An MoD spokesman said that soldiers were still given priority after their army discharge.
Attitudes are very different in America. Sergeant Major Andrew Stockton recalls being part of a parade of veterans in New York recently, and the very different public attitude towards the fighting men, regardless of the politics of the war.
On the opposite carriageway New Yorkers stopped their cars and got out and cheered. The city's police and firemen lined the route, saluting the injured soldiers. For the half-dozen British military amputees among them – more used to being the hidden victims of the conflicts – it was a deeply emotional moment.
"It was overwhelming, edging on embarrassing. I definitely felt humbled by the experience. We continually kept saying that we were just doing our job," said Sgt Major Stockton, of the Royal Artillery, who lost his arm in a rocket-propelled grenade attack in Helmand last summer.
The handful of British soldiers, who had lost legs or arms, had been invited by the British Limbless Ex-Service Men's Association (Blesma) to see how the Americans respect, even hero-worship, their wounded veterans.
Sgt Major Stockton, 40, said the locals opened their homes to the British soldiers – total strangers – and treated them like royalty. Various activities were laid on, from trips to the Statue of Liberty, specially lit up for the occasion, to adapted water sports.
"The Americans said they had learned lessons after Vietnam when a lot of people came back from there and people hated them. They said they came to realise that even if you don't agree with the war you have got to support your soldiers, they are your sons and daughters," he explained.
In Washington there is a pristine hospital facility dedicated to war veterans, and the walking wounded from Iraq are treated in state-of-the-art facilities. The head of the US Veterans Administration (VA) has cabinet status and runs a panoply of programmes for veterans, their families, and survivors. Among other things there are veterans' compensation schemes for injuries, grants for education, pensions, cheap home loans, medical benefits and life insurance.
The system is under pressure, however. The Pentagon says more than 2,500 Americans have died in Iraq and nearly 18,000 have been wounded. But more than one million fighting men and women have been deployed on the battlefield over the past seven years and some 144,424 of that number have sought treatment from the VA system since returning home.

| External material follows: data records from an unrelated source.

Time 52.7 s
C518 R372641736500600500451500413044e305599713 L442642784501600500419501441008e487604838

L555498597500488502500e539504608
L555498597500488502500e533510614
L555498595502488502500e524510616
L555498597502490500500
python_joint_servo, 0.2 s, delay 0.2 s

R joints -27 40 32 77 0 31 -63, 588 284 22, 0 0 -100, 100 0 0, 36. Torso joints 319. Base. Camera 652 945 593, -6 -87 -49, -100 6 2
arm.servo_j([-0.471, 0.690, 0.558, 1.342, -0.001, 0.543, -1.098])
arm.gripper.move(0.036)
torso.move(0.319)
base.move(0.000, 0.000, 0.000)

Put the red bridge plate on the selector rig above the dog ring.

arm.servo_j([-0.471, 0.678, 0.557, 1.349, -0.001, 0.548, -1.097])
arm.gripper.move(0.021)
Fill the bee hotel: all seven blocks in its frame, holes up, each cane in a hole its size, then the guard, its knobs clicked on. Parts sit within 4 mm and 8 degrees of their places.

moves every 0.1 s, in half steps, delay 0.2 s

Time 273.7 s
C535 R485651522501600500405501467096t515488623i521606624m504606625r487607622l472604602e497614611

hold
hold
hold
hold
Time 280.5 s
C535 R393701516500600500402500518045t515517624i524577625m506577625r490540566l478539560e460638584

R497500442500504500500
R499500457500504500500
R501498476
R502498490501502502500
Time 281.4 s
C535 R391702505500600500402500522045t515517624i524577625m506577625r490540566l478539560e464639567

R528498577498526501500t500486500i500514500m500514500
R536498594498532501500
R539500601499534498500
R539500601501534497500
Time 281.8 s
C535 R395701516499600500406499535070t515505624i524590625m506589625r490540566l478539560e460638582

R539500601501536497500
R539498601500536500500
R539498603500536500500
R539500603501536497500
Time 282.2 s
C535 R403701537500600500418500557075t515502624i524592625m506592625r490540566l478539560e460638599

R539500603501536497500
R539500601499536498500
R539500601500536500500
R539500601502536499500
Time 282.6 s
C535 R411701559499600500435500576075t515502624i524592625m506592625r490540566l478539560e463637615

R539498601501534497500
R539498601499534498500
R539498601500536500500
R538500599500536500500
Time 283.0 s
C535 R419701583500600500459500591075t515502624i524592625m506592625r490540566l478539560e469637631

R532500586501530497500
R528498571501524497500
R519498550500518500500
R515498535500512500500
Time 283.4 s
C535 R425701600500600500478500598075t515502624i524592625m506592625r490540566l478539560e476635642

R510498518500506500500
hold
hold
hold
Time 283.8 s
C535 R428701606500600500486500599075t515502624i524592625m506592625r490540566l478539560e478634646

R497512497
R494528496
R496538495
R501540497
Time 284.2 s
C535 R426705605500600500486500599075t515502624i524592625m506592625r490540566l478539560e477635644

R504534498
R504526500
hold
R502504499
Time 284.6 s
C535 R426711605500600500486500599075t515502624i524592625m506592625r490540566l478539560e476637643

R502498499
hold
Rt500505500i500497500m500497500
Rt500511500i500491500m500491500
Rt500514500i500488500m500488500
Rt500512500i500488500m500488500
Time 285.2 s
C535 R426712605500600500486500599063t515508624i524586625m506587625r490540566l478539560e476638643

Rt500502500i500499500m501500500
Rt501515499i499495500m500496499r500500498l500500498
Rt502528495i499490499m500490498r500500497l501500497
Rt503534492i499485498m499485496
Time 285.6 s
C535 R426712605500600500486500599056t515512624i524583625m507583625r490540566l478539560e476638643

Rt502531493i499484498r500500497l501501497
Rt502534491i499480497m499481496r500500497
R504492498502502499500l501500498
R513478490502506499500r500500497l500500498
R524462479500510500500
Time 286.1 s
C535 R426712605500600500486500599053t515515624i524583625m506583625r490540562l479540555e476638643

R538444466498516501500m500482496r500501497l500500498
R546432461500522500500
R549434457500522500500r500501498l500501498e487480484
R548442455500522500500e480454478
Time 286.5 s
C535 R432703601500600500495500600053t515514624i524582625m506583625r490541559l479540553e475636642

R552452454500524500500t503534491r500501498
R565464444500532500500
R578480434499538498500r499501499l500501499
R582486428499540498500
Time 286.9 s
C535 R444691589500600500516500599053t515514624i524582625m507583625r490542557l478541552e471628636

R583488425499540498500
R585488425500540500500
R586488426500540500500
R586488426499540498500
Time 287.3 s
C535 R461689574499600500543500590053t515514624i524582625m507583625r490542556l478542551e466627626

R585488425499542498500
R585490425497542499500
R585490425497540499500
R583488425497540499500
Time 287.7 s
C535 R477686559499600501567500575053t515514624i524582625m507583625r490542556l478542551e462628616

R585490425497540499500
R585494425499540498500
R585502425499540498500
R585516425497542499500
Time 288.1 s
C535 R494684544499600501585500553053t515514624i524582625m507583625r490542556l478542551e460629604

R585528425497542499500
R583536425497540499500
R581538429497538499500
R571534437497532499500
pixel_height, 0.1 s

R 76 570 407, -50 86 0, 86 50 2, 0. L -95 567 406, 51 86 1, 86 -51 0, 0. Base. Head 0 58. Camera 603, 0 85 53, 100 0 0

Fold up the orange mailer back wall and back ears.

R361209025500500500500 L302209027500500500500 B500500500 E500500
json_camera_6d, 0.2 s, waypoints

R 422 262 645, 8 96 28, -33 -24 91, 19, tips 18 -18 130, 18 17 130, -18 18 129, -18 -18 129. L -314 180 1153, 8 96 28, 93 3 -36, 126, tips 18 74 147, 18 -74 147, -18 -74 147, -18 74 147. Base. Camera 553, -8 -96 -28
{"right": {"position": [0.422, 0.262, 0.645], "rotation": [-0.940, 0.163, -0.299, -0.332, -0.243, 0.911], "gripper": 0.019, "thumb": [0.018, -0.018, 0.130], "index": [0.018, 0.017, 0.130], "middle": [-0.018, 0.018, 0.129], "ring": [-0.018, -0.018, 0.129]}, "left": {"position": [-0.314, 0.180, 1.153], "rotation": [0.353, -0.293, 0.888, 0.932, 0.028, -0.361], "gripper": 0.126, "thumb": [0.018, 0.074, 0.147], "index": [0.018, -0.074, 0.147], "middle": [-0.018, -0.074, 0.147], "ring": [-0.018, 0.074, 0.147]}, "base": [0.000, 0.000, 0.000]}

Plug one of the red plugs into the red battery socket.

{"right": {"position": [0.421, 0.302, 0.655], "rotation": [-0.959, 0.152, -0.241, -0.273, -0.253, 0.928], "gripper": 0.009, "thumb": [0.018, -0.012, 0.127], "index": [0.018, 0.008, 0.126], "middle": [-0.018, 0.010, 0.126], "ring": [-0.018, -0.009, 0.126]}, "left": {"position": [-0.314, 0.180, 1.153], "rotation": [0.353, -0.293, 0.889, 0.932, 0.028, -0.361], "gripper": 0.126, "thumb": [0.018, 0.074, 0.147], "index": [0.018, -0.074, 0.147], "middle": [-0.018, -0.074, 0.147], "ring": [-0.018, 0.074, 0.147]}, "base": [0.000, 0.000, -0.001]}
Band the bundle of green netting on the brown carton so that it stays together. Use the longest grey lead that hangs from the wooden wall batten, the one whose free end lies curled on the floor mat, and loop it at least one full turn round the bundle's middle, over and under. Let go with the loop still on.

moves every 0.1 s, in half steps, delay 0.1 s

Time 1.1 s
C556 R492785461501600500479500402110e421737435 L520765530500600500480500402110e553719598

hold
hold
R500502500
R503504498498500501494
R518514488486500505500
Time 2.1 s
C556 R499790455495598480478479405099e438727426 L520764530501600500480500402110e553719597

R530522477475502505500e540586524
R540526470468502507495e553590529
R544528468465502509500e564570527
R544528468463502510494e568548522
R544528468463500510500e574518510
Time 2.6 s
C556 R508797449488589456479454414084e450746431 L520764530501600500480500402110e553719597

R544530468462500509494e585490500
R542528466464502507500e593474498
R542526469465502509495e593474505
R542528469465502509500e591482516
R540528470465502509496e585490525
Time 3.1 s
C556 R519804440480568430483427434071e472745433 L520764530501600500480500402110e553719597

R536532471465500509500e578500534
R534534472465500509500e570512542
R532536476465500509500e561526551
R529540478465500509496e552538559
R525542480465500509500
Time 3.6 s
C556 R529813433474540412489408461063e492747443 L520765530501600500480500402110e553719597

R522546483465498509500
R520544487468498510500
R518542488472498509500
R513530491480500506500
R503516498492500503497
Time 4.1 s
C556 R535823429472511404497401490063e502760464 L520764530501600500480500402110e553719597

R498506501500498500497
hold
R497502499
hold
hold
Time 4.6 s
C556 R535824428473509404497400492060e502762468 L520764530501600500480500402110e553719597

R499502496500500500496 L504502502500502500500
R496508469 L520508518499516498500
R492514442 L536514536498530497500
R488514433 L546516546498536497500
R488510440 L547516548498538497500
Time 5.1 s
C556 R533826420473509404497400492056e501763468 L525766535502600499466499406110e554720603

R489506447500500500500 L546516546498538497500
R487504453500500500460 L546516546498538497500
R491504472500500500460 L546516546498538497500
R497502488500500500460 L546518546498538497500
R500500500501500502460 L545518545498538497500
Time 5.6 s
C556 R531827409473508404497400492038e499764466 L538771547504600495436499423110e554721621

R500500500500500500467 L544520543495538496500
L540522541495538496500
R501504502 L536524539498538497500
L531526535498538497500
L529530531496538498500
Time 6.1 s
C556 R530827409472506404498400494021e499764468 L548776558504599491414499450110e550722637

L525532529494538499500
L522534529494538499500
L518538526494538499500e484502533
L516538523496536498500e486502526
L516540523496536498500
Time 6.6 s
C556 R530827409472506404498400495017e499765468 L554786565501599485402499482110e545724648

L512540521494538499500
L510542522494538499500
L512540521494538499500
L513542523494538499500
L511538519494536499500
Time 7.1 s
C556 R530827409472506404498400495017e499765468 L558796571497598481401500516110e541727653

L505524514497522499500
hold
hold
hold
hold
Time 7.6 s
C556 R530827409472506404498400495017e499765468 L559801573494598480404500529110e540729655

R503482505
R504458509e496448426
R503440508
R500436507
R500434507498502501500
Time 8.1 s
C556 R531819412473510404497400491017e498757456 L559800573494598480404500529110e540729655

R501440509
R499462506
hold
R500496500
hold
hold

An army study has also revealed that 35 per cent of Iraqi war veterans have been treated for PTSD.
Here the lack of a military hospital is a "disgrace", according to retired top brass.
Major General Julian Thompson said: "I've signed the petition. Just planting them around the country is not good enough in my opinion. Part of the covenant is that they will be looked after. And that is not being fulfilled."
Former head of the army, Field Marshall the Lord Bramall, added: "Their actual treatment by doctors and nurses at Selly Oak is pretty good. But when they get discharged they go out and get in the NHS and that's when they get lost in the system. This has been a shambles. It's an absolute disgrace."